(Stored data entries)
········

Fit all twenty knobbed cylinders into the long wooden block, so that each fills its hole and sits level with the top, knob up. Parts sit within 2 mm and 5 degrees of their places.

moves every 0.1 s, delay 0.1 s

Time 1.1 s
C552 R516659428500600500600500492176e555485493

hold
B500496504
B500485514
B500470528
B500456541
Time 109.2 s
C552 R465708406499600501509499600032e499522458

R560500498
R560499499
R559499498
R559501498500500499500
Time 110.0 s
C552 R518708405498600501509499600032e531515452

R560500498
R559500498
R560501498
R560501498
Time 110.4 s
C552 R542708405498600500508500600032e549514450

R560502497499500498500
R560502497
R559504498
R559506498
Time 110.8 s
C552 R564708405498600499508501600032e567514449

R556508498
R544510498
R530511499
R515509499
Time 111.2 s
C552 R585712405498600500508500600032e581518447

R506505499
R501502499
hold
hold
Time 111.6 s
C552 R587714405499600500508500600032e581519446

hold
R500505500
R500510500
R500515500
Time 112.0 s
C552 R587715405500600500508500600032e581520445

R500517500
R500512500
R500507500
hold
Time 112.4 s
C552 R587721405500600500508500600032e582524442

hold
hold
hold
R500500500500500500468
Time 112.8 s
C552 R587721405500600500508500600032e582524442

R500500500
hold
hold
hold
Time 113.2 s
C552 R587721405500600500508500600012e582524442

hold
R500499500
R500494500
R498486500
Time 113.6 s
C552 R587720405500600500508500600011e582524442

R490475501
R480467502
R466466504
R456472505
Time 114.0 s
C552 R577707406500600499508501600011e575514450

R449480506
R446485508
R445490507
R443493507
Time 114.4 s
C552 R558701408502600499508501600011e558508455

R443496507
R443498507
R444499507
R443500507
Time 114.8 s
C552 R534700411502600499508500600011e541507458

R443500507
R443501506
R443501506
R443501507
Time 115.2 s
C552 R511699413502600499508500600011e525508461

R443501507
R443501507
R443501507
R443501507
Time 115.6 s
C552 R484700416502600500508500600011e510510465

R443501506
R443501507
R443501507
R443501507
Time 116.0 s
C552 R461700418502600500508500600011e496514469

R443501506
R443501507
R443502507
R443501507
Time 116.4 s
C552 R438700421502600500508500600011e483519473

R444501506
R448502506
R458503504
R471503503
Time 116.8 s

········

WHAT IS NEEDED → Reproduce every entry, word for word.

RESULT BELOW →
Fit all twenty knobbed cylinders into the long wooden block, so that each fills its hole and sits level with the top, knob up. Parts sit within 2 mm and 5 degrees of their places.

moves every 0.1 s, delay 0.1 s

Time 1.1 s
C552 R516659428500600500600500492176e555485493

hold
B500496504
B500485514
B500470528
B500456541
Time 109.2 s
C552 R465708406499600501509499600032e499522458

R560500498
R560499499
R559499498
R559501498500500499500
Time 110.0 s
C552 R518708405498600501509499600032e531515452

R560500498
R559500498
R560501498
R560501498
Time 110.4 s
C552 R542708405498600500508500600032e549514450

R560502497499500498500
R560502497
R559504498
R559506498
Time 110.8 s
C552 R564708405498600499508501600032e567514449

R556508498
R544510498
R530511499
R515509499
Time 111.2 s
C552 R585712405498600500508500600032e581518447

R506505499
R501502499
hold
hold
Time 111.6 s
C552 R587714405499600500508500600032e581519446

hold
R500505500
R500510500
R500515500
Time 112.0 s
C552 R587715405500600500508500600032e581520445

R500517500
R500512500
R500507500
hold
Time 112.4 s
C552 R587721405500600500508500600032e582524442

hold
hold
hold
R500500500500500500468
Time 112.8 s
C552 R587721405500600500508500600032e582524442

R500500500
hold
hold
hold
Time 113.2 s
C552 R587721405500600500508500600012e582524442

hold
R500499500
R500494500
R498486500
Time 113.6 s
C552 R587720405500600500508500600011e582524442

R490475501
R480467502
R466466504
R456472505
Time 114.0 s
C552 R577707406500600499508501600011e575514450

R449480506
R446485508
R445490507
R443493507
Time 114.4 s
C552 R558701408502600499508501600011e558508455

R443496507
R443498507
R444499507
R443500507
Time 114.8 s
C552 R534700411502600499508500600011e541507458

R443500507
R443501506
R443501506
R443501507
Time 115.2 s
C552 R511699413502600499508500600011e525508461

R443501507
R443501507
R443501507
R443501507
Time 115.6 s
C552 R484700416502600500508500600011e510510465

R443501506
R443501507
R443501507
R443501507
Time 116.0 s
C552 R461700418502600500508500600011e496514469

R443501506
R443501507
R443502507
R443501507
Time 116.4 s
C552 R438700421502600500508500600011e483519473

R444501506
R448502506
R458503504
R471503503
Time 116.8 s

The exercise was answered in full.